Courtesy of CHS Inc.
Minnesotas CHS Inc., the nations largest agricultural cooperative, has a plant under construction in Shelby, Mont., above, and another under development near Spiritwood, N.D.

Over the past 18 months, an abundance of natural gas and record-breaking commodities prices brightened prospects for engineers and contractors involved in the business of building new fertilizer manufacturing capacity. NPK Fertilizer Advisory Service, St. Louis, recalls dozens of announcements for new plants and capacity expansion during this time, but the market has cooled a bit and industry newcomers could find margins very tight.

Still, projects under various stages of construction and development are now proceeding in Indiana, Iowa, North Dakota and Montana, after developers noticed ever-increasing acreage of commodity crops and a fertilizer supply gap in local markets.  “Corn and canola are expanding with new varieties in North Dakota, Minnesota and Canada,” says Larry Macke, COO of Northern Plains Nitrogen, Grand Forks, N.D. “And a major cost of fertilizer is transporting it.”

Once the United States imported over 50% of its fertilizer, but the gap is closing, and it’s a trend plant developers hope will continue. Prices for corn and soybeans and other volatile agricultural commodities, however, have fallen considerably from the drought-fed highs of 2012. Indeed, basing projects costing $1.5 billion to $2 billion on volatile commodities markets involves serious risk. “When the price of the output drops in half it kills a lot of projects,” says David Asbridge, president of NPK. “Most of the plants that have not gotten out of the planning and permitting stages will not get built.”

Most of these projects come from start-ups or fertilizer-sector newbies hoping to capitalize on what they see as a hot market. A snapshot of major projects around the country that have already started construction, however, shows entrenched industry players whose plants “make more economic sense” and will fare better in the marketplace, Asbridge says.

Midwest Fertilizer, a Delaware company comprising several international firms, has issued nearly $2 billion in bonds and selected a site in Posey County, Ind., to build a major plant. CF Industries, Deerfield, Ill., is wrapping up engineering and procurement activities for nearly the $2 billion in projects it expects to begin in 2014 at facilities in Port Neal, Iowa, and Donaldsonville, La. Minnesota’s CHS Inc., the nation’s largest agricultural cooperative, has a plant under construction in Shelby, Mont., and another under development near Spiritwood, N.D. Black and Veatch signed on as the general contractor for a Koch Fertilizer plant’s expansion in Enid, Okla.

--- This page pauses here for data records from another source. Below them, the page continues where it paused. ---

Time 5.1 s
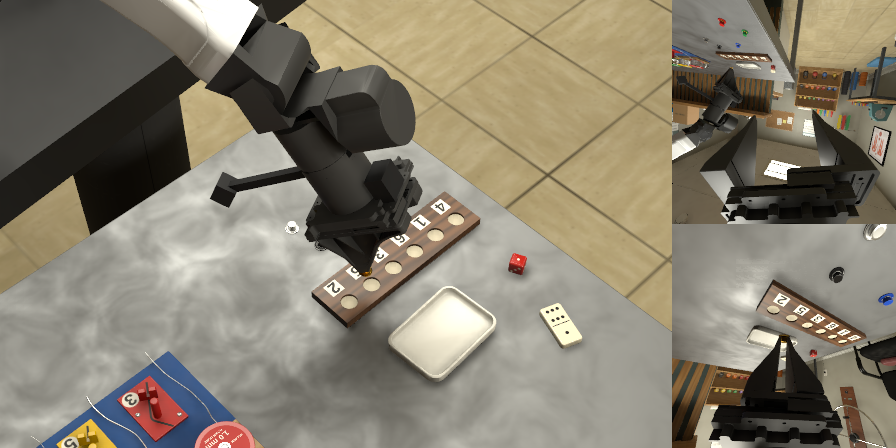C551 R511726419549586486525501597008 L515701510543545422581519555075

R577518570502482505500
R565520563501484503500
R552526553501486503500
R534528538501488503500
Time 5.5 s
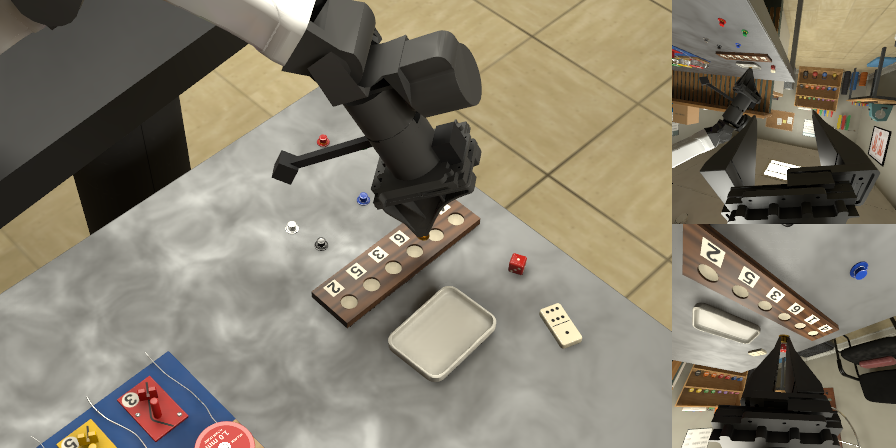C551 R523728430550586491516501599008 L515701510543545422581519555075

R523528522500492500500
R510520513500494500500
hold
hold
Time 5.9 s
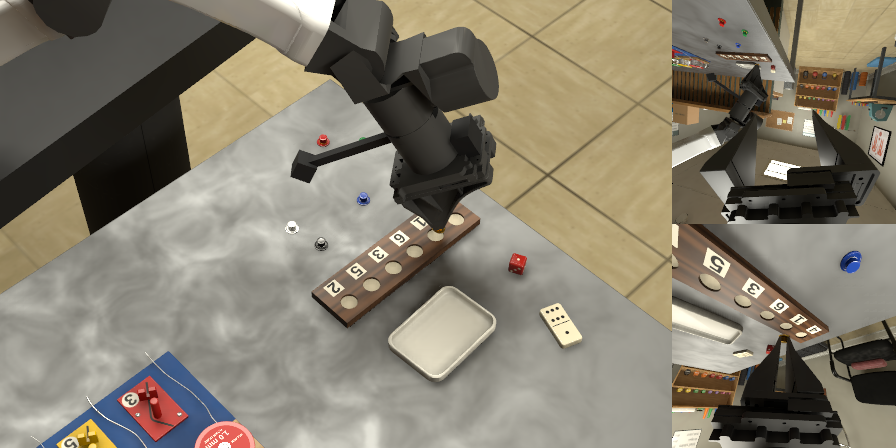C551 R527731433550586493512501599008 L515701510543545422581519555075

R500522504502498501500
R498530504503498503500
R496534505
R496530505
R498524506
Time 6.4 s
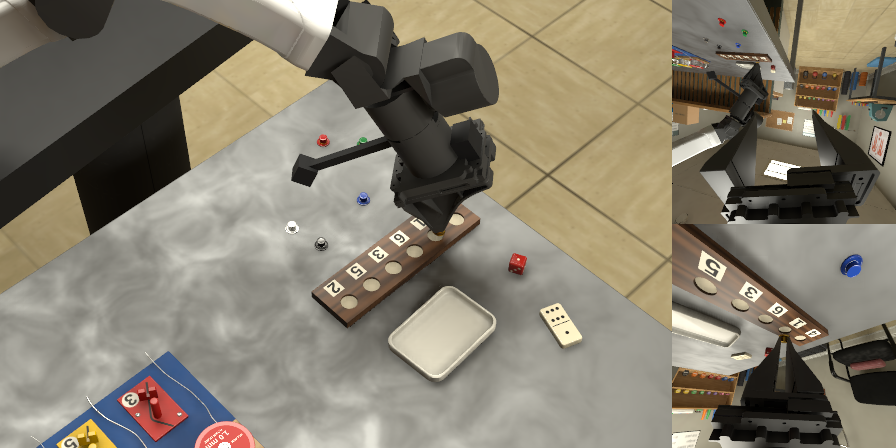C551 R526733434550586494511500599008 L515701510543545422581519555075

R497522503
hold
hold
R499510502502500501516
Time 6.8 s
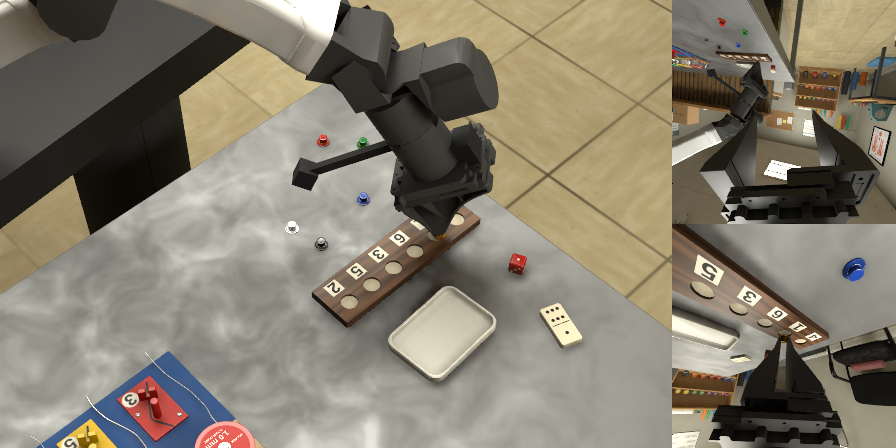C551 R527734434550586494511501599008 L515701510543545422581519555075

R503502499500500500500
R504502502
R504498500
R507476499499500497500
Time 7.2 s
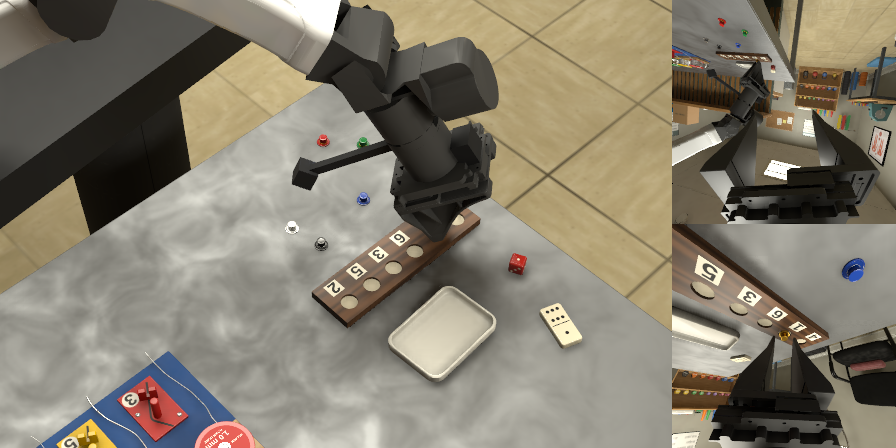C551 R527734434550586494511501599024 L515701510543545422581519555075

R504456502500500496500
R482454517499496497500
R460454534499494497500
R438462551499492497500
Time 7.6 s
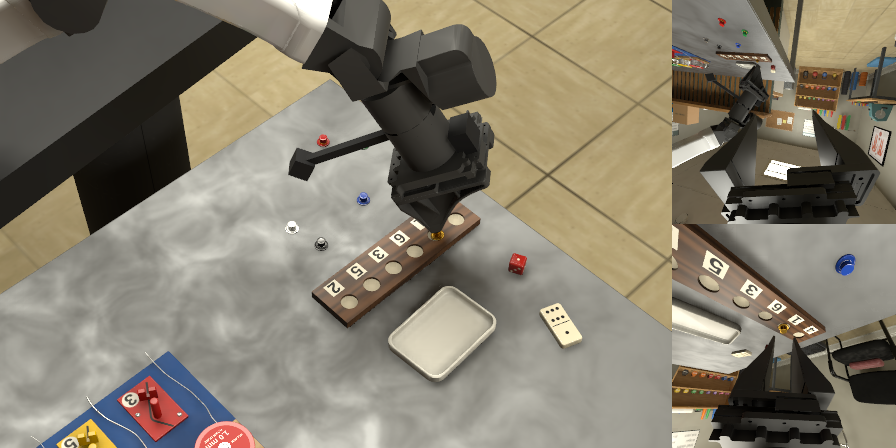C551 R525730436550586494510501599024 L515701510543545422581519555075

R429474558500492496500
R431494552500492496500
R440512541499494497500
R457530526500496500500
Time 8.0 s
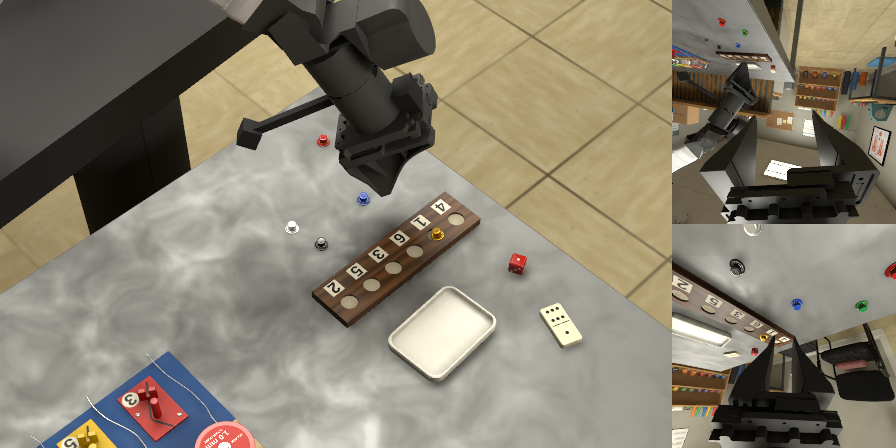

”All of these projects are being driven by the surge in natural gas. It’s low-cost and the simplest feedstock to re-form into ammonia,” says Garry Hart, VP of business development for Black and Veatch. “The energy needed to reform coal coke or petroleum feedstocks is greater.”

While the feedstock might be cheap, capital expenditures are not. A new greenfield fertilizer plant costs as much as $1.7 billion, in part because of the scarcity of relative construction expertise in the world market. “Fertilizer plants are more complex than other industrial facilities like power plants,” Hart says. “They involve high pressures—near 2200 PSI—proprietary designs and quite complex instrumentation, exotic metallurgy, heavy wall reactors.”